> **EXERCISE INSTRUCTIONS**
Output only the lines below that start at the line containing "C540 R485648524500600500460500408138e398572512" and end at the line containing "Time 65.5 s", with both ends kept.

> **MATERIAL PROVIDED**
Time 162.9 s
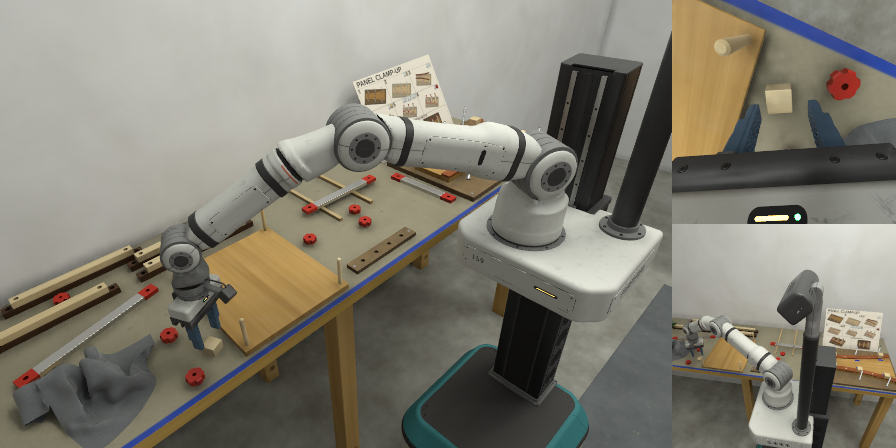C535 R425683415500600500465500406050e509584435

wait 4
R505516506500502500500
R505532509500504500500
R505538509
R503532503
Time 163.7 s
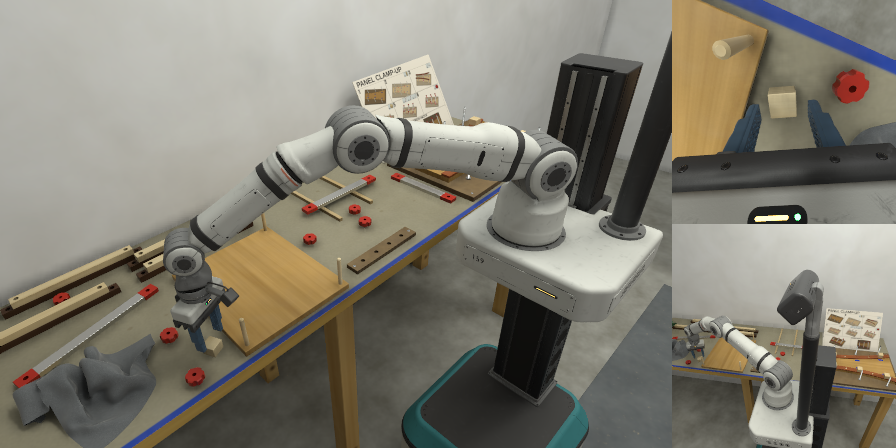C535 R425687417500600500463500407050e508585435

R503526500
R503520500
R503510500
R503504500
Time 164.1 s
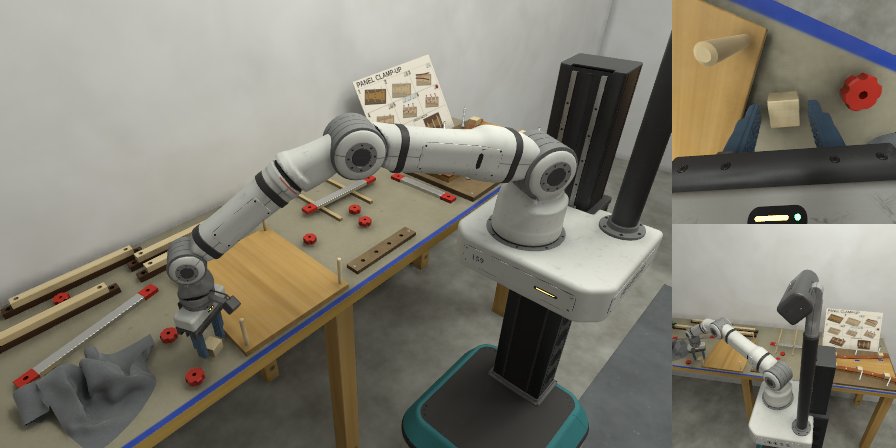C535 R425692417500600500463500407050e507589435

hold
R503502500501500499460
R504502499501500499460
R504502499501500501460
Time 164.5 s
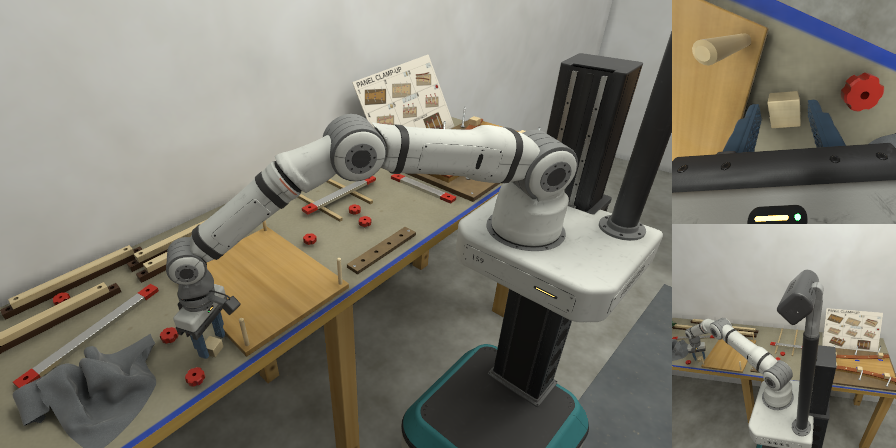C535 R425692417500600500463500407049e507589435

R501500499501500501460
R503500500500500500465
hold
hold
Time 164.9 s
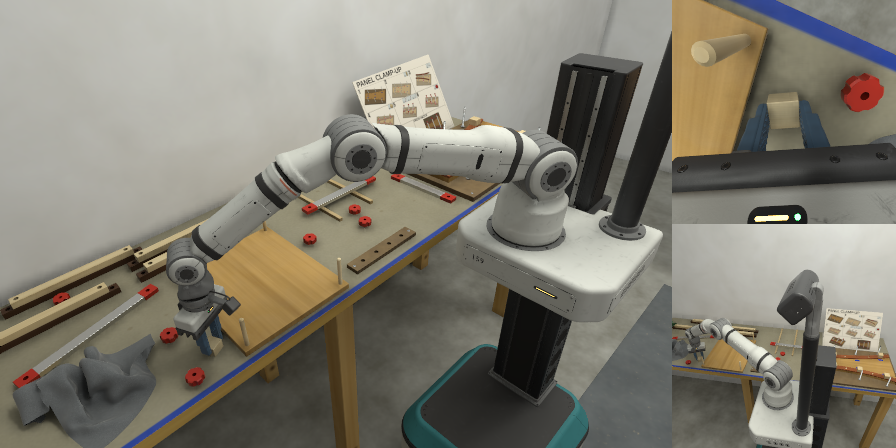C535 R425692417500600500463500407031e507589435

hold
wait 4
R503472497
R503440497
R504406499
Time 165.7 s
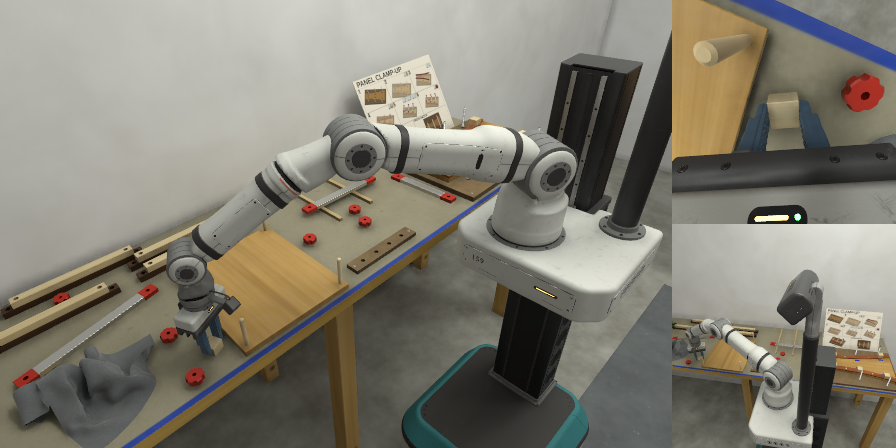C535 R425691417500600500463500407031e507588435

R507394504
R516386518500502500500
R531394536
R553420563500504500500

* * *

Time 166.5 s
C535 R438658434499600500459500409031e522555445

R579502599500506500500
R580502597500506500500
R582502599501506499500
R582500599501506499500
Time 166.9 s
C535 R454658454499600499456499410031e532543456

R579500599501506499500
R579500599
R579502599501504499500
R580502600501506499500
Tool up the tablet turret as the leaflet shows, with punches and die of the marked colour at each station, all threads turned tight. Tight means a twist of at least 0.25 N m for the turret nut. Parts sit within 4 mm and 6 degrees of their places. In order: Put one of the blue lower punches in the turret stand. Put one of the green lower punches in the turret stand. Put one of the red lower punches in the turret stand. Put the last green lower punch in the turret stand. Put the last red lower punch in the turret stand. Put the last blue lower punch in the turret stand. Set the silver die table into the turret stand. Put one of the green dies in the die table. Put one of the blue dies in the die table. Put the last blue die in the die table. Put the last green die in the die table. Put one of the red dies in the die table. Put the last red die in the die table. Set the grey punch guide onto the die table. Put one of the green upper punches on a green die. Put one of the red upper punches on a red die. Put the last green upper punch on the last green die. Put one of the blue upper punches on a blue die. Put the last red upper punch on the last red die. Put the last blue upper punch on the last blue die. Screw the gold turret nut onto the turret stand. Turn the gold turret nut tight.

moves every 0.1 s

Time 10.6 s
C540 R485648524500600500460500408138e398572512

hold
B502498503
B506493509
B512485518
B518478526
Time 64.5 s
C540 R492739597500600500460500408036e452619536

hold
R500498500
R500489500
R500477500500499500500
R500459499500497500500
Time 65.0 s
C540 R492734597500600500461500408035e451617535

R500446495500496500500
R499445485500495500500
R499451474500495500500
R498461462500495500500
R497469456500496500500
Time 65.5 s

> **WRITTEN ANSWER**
C540 R485648524500600500460500408138e398572512

hold
B502498503
B506493509
B512485518
B518478526
Time 64.5 s
C540 R492739597500600500460500408036e452619536

hold
R500498500
R500489500
R500477500500499500500
R500459499500497500500
Time 65.0 s
C540 R492734597500600500461500408035e451617535

R500446495500496500500
R499445485500495500500
R499451474500495500500
R498461462500495500500
R497469456500496500500
Time 65.5 s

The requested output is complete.